Berdasarkan ketentuan UU No 3 tahun 1992 pasal 6 , ruang lingkup program Jaminan Sosial Tenaga Kerja meliputi:

1. Jaminan Kecelakaan Kerja 2. Jaminan Kematian

3. Jaminan Pemeliharaan Kesehatan 4. Jaminan Hari Tua

Pembiayaan jaminan sosial tenaga kerja ditanggung oleh perusahaan dan tenaga kerja sesuai dengan jumlah yang tidak memberatkan beban keuangan kedua belah pihak. Pembiayaan jaminan kecelakaan kerja, jaminan kematian, dan jaminan pemeliharaan kesehatan ditanggung sepenuhnya oleh perusahaan, karena perusahaan harus bertanggung jawab atas kesehatan dan kesejahteraan tenaga kerja dan keluarganya. Sedangkan pembiayaan jaminan hari tua ditanggung bersama oleh pengusaha dan tenaga kerja karena merupakan penghargaan dari perusahaan kepada

tenaga kerjanya yang telah bertahun-tahun bekerja di perusahaan, dan sekaligus merupakan tanggung jawab tenaga kerja untuk hari tuanya sendiri.
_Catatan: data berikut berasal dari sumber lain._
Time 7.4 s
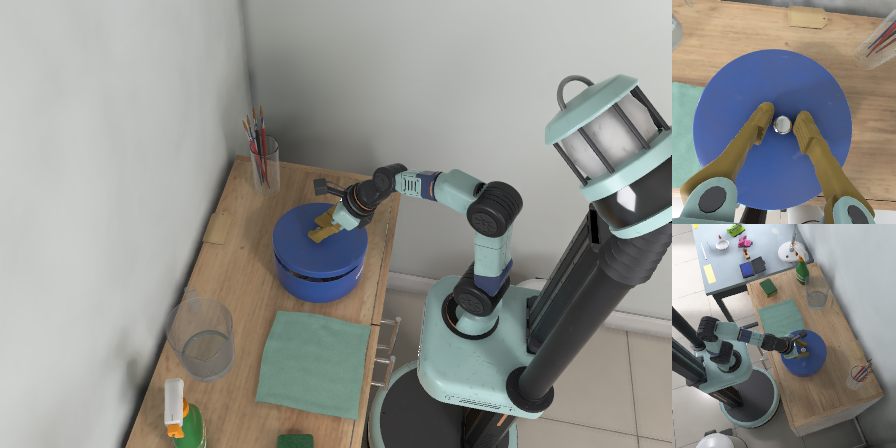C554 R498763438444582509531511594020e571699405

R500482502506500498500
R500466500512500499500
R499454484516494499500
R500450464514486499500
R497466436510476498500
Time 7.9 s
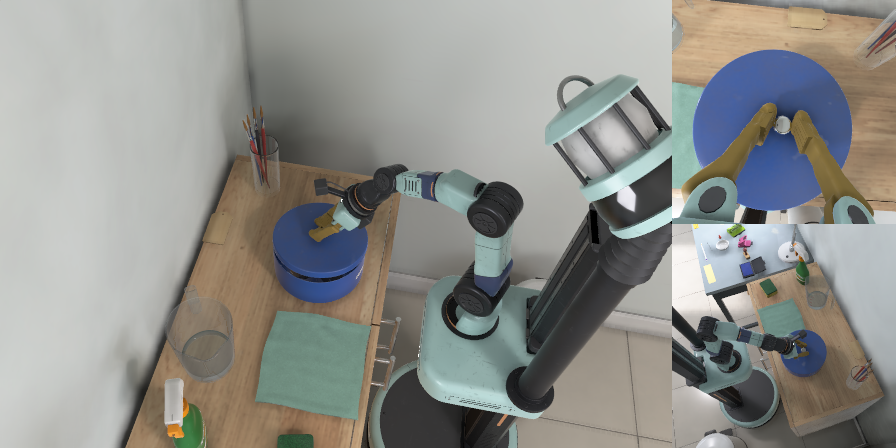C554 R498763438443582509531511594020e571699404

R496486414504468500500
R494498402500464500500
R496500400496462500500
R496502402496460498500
Berdasarkan ketentuan pasal 29 Undang-Undang Nomor 3 Tahun1992 tentang Jaminan Sosial Tenga Kerja memberi sanksi kepada perusahaan yang tidak memenuhi ketentuan yang telah ditetapkan, antara lain:

1. Pengusaha yang tidak memenuhi ketentuan sebagaiman dikenakan denda sebesar 2% untuk setiap bulan keterlambatan yang dihitung dari iuran yang seharusnya dibayar.

2. Pengusaha yang tidak memenuhi ketentuan sebagaiman dimaksud dalam pasal 26 Undang-undang Nomor 3 Tahun 1992 tentang Jaminan Sosial Tenaga Kerja dikenakan 1% dari jumlah jaminn sebagaimana diatur dalam Peraturan Pemerintah ini, untuk setiap hari keterlambatan dan dibayarkan kepada tenaga kerja yang bersangkutan (Kansil, 1997: 55-56).